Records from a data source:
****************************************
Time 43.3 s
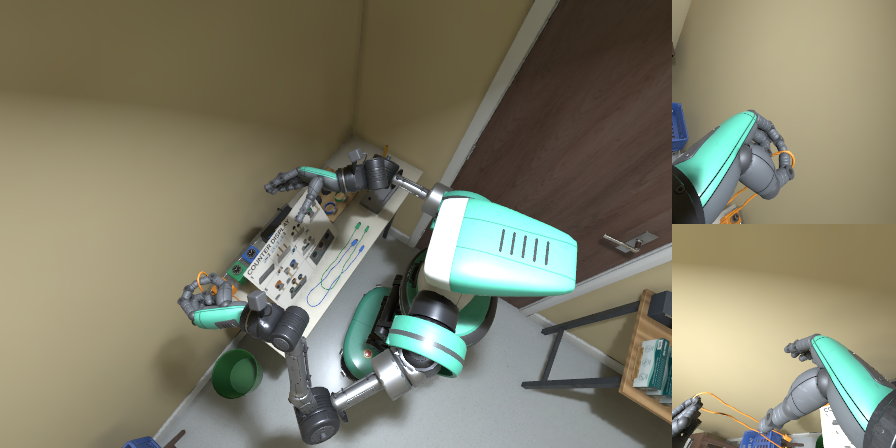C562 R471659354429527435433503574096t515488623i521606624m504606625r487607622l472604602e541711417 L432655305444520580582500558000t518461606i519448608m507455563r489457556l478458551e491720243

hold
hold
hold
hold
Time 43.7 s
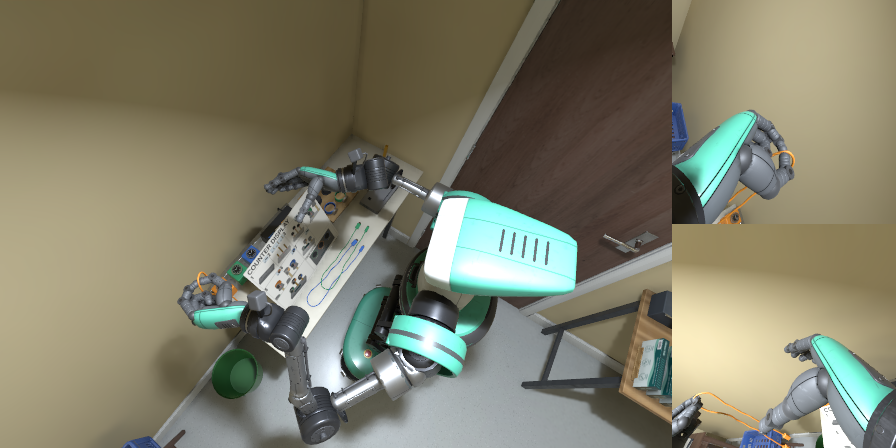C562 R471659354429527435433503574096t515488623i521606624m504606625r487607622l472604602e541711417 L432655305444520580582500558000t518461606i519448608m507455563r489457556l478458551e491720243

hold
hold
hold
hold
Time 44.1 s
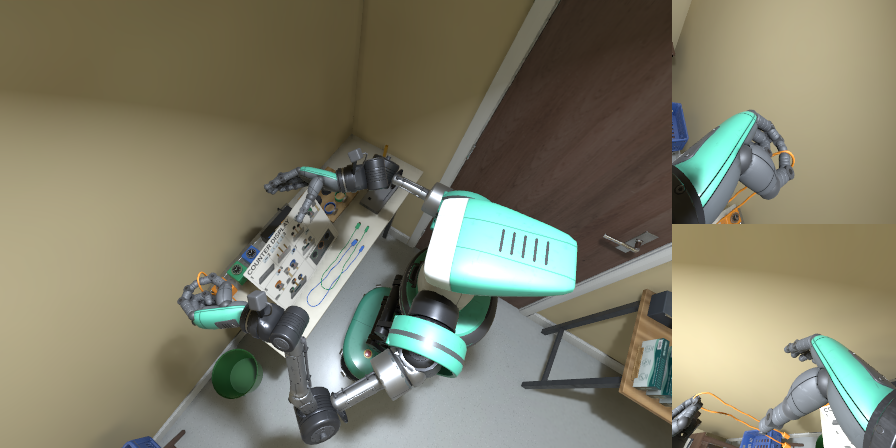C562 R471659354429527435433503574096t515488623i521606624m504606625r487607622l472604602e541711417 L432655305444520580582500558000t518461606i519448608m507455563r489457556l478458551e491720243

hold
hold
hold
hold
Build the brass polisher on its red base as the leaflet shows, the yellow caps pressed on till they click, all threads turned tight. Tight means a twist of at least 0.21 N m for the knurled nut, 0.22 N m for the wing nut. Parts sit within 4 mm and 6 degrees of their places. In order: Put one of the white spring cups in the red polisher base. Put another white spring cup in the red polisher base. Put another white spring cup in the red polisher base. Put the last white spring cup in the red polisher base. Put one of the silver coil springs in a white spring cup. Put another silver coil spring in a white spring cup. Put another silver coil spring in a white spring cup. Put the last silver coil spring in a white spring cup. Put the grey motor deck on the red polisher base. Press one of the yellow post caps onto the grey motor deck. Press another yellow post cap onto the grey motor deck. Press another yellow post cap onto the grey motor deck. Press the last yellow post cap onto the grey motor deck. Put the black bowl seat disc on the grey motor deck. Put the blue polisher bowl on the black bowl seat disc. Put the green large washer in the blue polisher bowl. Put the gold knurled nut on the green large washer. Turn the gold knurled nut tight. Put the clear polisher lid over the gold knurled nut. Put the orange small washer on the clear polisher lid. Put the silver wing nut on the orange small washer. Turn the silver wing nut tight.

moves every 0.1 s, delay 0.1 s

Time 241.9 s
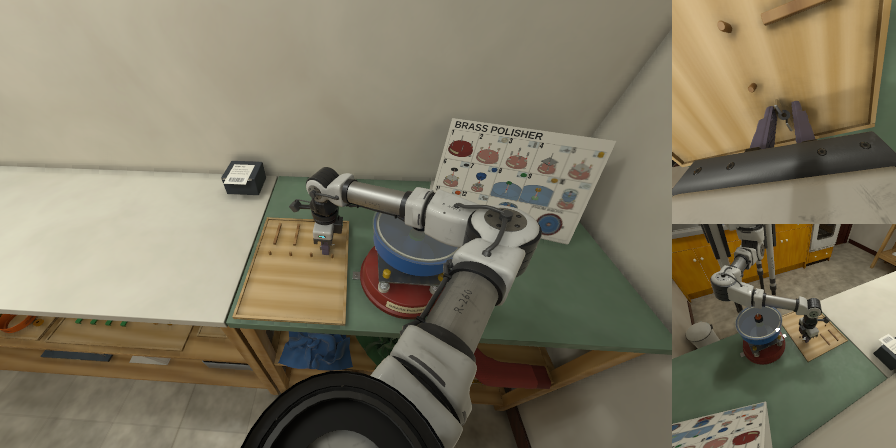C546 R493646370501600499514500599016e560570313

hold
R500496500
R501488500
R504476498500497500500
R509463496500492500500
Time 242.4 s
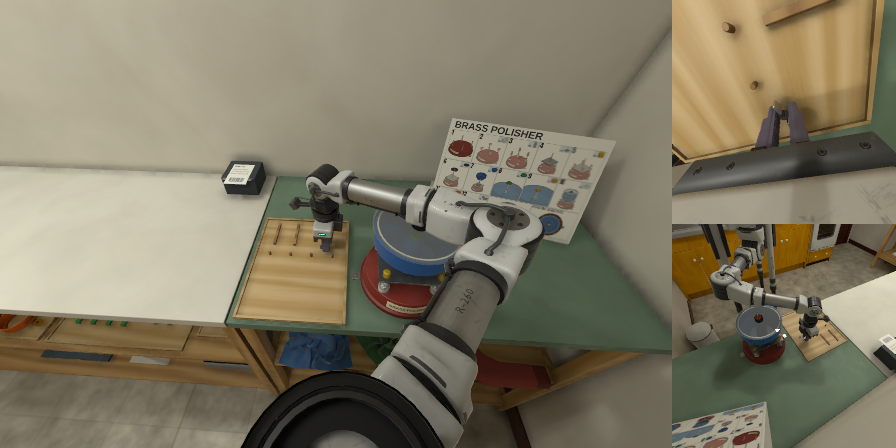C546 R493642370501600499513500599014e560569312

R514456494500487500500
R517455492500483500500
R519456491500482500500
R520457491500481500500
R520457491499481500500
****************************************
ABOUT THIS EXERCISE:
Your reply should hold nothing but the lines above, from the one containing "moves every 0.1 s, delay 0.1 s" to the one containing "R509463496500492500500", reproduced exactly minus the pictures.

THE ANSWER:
moves every 0.1 s, delay 0.1 s

Time 241.9 s
C546 R493646370501600499514500599016e560570313

hold
R500496500
R501488500
R504476498500497500500
R509463496500492500500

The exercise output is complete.